5. Mr Templeton criticised the finding as entirely speculative, being based only on lapse of time, when there was no evidence to show how long it might take for the authorities to develop and pursue their interest, and the appellant was a relatively minor figure. He suggested also that the reference to the small size of Bahrain and its geographic situation was irrelevant.
6. I do not agree with those submissions. The judge's reasoning is sensible. It was obviously pertinent to bear in mind that Bahrain is a relatively small and well organised country, not a massive and chaotic one. This was not a point which might by itself determine the appeal, but it is one the judge was entitled to make.
7. Exactly similar considerations apply to the third ground. The judge said that her family had significant connections to the Shia opposition, and although her own involvement was at a relatively low level, the judge was entitled to find it unlikely that the interest of the authorities would have developed only so long after they came to know of her involvement and after she had left the country.
8. Mr Templeton acknowledged that ground 4 is a relatively minor point. I do not think there is much in it. The paragraph as a whole is plainly designed to put on record that the judge was aware of the background evidence, yet found that the appellant did not fall into the category of persons against whom abuses were likely.
9. Mr Templeton's final submission was that the first 3 grounds were all good, and sufficient not only for the determination to be set aside but to show that there were no remaining reasons by which an adverse credibility conclusion could be sustained, and that the determination should therefore be reversed.
10. Mrs O'Brien's final submission was that although ground 1 was good, there was nothing in the remaining grounds, and the adverse findings which survived scrutiny were sufficient for the determination to stand.
11. I have indicated above my views on the respective strength of the grounds, in which light I think that the final submissions on both sides went too far.
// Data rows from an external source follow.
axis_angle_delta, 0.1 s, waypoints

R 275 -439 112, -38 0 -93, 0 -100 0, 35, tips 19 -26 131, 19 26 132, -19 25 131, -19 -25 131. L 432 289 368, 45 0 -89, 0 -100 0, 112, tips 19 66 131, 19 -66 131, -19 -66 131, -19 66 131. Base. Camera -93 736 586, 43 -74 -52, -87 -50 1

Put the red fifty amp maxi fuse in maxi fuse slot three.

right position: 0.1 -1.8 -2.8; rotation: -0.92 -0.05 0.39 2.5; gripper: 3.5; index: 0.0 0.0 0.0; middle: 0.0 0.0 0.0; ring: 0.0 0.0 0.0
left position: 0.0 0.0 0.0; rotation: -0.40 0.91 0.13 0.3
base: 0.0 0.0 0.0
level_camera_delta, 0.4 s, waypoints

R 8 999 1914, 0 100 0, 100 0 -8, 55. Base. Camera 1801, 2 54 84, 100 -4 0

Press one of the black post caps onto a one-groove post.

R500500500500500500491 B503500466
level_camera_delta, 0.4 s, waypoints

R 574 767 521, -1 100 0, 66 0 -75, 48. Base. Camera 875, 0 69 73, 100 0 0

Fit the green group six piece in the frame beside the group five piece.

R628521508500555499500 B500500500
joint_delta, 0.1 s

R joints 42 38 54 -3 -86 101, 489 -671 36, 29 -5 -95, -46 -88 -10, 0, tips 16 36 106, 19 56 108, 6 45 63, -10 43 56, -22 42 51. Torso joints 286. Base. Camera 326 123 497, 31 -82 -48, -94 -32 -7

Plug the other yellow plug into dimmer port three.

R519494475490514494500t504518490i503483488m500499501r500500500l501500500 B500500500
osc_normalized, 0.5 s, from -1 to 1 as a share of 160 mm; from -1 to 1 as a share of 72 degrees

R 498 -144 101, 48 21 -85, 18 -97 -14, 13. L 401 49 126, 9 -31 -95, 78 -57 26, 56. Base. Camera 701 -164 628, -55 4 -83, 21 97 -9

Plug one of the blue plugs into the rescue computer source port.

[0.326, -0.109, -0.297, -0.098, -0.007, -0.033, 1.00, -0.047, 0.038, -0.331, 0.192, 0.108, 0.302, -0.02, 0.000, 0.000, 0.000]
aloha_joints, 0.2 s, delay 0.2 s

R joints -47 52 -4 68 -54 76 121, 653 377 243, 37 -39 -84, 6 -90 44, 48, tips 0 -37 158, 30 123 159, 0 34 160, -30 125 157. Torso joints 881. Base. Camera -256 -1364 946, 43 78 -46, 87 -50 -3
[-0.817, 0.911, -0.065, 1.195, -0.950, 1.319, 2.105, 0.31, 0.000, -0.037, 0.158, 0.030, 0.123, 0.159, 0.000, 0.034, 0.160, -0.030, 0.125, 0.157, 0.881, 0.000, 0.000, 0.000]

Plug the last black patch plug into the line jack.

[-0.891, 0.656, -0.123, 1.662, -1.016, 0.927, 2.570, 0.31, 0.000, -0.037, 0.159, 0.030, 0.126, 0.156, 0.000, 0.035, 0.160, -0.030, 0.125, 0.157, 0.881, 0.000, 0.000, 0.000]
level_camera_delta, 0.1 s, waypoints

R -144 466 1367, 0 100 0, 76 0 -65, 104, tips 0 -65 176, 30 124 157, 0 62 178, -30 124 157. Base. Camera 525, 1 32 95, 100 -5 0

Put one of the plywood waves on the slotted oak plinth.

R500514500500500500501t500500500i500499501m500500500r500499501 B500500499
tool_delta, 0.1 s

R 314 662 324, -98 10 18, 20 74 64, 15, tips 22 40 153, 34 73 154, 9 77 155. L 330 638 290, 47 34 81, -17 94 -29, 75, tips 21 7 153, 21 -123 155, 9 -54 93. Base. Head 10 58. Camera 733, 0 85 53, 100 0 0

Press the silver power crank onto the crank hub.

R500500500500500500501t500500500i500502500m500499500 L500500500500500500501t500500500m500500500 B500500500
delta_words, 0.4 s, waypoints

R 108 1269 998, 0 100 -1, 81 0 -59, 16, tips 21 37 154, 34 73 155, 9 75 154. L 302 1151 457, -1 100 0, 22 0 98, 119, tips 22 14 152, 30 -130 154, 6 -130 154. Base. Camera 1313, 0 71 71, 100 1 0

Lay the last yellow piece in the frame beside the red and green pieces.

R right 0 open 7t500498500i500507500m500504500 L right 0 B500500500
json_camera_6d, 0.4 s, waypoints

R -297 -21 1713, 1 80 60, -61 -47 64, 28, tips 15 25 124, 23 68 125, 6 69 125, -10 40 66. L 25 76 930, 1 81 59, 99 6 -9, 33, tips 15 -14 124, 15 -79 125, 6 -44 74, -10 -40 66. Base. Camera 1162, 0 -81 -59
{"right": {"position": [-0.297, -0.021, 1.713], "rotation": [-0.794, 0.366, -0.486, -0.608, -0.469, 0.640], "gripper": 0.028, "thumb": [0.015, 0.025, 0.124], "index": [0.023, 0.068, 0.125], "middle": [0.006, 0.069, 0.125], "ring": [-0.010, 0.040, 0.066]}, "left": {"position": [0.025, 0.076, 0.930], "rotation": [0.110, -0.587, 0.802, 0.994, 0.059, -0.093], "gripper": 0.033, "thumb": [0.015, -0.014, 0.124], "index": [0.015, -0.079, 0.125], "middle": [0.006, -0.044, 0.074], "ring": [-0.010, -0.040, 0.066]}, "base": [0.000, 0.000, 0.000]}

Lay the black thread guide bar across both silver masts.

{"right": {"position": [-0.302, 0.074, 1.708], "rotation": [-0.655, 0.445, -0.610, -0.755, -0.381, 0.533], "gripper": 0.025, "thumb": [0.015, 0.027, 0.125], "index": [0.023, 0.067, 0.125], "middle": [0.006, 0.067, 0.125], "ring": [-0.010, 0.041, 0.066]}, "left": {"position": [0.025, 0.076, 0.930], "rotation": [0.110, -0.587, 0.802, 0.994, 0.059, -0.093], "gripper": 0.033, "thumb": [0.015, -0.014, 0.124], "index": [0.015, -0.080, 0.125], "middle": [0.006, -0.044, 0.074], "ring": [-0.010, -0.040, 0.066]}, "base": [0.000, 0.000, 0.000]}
12. Whether a decision survives excision of an error is always a matter of fact and degree. The structure of the judge's decision is that at paragraphs 25, 26 and 27 he makes findings favourable to the appellant on points advanced by the respondent. His first significant point against the appellant is at paragraph 28, which has been accepted to be mistaken. His next point is at paragraph 29. Paragraph 30 settles another minor point in her favour. At paragraph 31 the judge notes the appellant's account of her husband's family being well known to the authorities, which reinforces his view that they would have taken steps to arrest her or prevent her from leaving. This overlaps with both paragraphs 29 and 32. Those are all the main points in the decision. Paragraph 28 is lengthy and detailed and seems to have played quite a significant part in the judge's thinking. I do not think it can safely be said that but for the error, he would inevitably have come to the same view, and his decision should therefore stand.
13. Grounds 2 and 3 do not amount to more than disagreement. I am equally unable therefore to accept that there are no reasons which survive scrutiny, so that the decision falls to be reversed.
14. The determination of the First-tier Tribunal is set aside. None of its findings are to stand. Under section 12(2)(b)(1) of the 2007 Act and Practice Statement 7.2 the nature and extent of judicial fact finding necessary for the decision to be remade is such that it is appropriate to remit the case to the First-tier Tribunal. The members of the First-tier Tribunal chosen to reconsider the case are not to include Judge Morrison.
15. No anonymity direction has been requested or made.